Prof. Xue Feng group from School of Aerospace Engineering and Center of Flexible Electronics Technology, Tsinghua University, has developed skin-like integrated optoelectronic systems that can be mounted on the human skin for monitoring Continuous Noninvasive Arterial blood Pressure (CNAP) in the clinic, and wirelessly transmit the data to smart terminals in real time. In their paper titled “Wearable skin-like optoelectronic systems with suppression of motion artifact for cuff-less continuous blood pressure monitor”published on the National Science Review, the group presented the skin-like systems, ushering a novel strategy for CNAP measurement and a new route to achieve the long-term dynamic monitoring of blood pressure and blood oxygen.
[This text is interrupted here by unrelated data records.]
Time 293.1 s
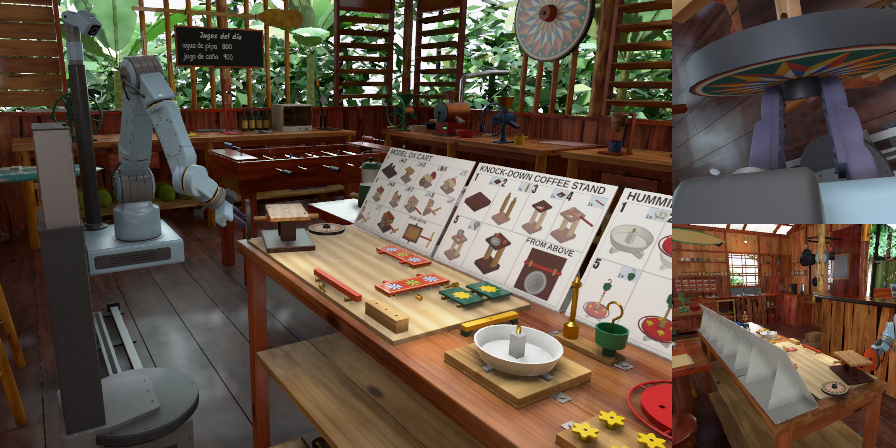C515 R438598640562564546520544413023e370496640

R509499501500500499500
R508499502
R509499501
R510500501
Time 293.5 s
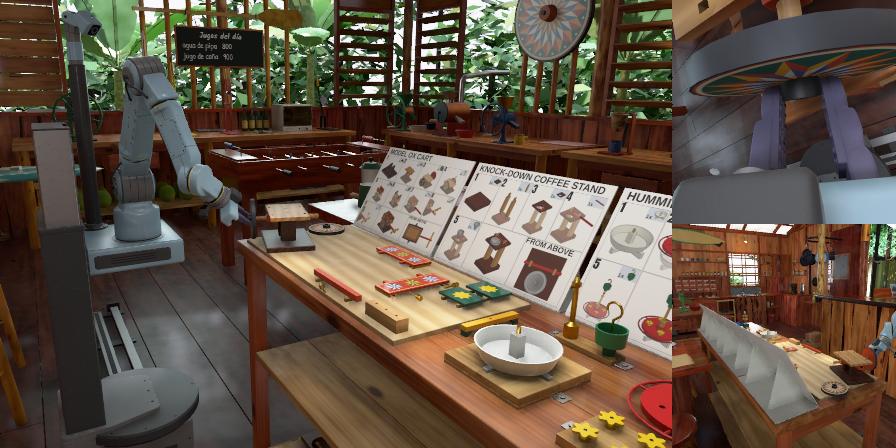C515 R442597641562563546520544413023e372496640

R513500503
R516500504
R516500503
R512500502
Schematic illustration of the skin-like systems
Cardiovascular disease and its complications have become a great threat to human life and health. According to the statistics of the World Health Organization (WHO), an estimated 17.9 million people died from cardiovascular diseases per year, representing 31% of all global deaths. Currently, the blood pressure cuff is the most used, which is placed around the bare and stretched out upper arm and inflated until no blood can flow through the brachial artery. However, its inconvenience and lack of real-time measurement affect the quality of life as well as long-term compliance with self-monitoring. In conclusion, it’s still desirable to take great endeavor to breakthrough the key issues such as convenience and continuous measurement.
Optical images of the skin-like optoelectronics for monitoring CNAP
Prof. Xue Feng's research group has developed a optical principle based strategy for blood pressure monitoring and fabricated skin-like optoelectronic systems conformally and cozily adhesive to human body using biocompatible materials. By measuring the absorption of light with different wavelengths by the blood, the volume and velocity of blood can be measured to calculate blood pressure and blood oxygen.
Combined the foundation of mechanical research and design experience of flexible electronic devices, the group established a physical model via principles of virtual work for blood pressure measurement. They also proposed an optical path differential method based on multi-wavelength for suppressing the noise caused by motion artifacts. These works can measure the accurate pulse wave velocity with absolute error of less than 10 mmHg in clinical trials, compared with the invasive measurement.
Feng Xue's research group from Tsinghua University are dedicating to the research of stretchable / super-flexible and large-scale integration micro devices. The developed flexible electronic technologies have been applied to health care, intelligent perception and important equipment. The group has published a series of high-level paper on Science Advances, Advanced Materials, Advanced Functional Materials, Journal of the Mechanics and Physics of Solids and other journals.
Dr. Haicheng Li from Tsinghua University is the first author, and Professor Xue Feng is the corresponding author of the article. The team of Yuan Xu, director of Beijing Tsinghua Changgeng Hospital is also involved in the work. The research was supported by the National Basic Research Program of China and National Natural Science Foundation of China.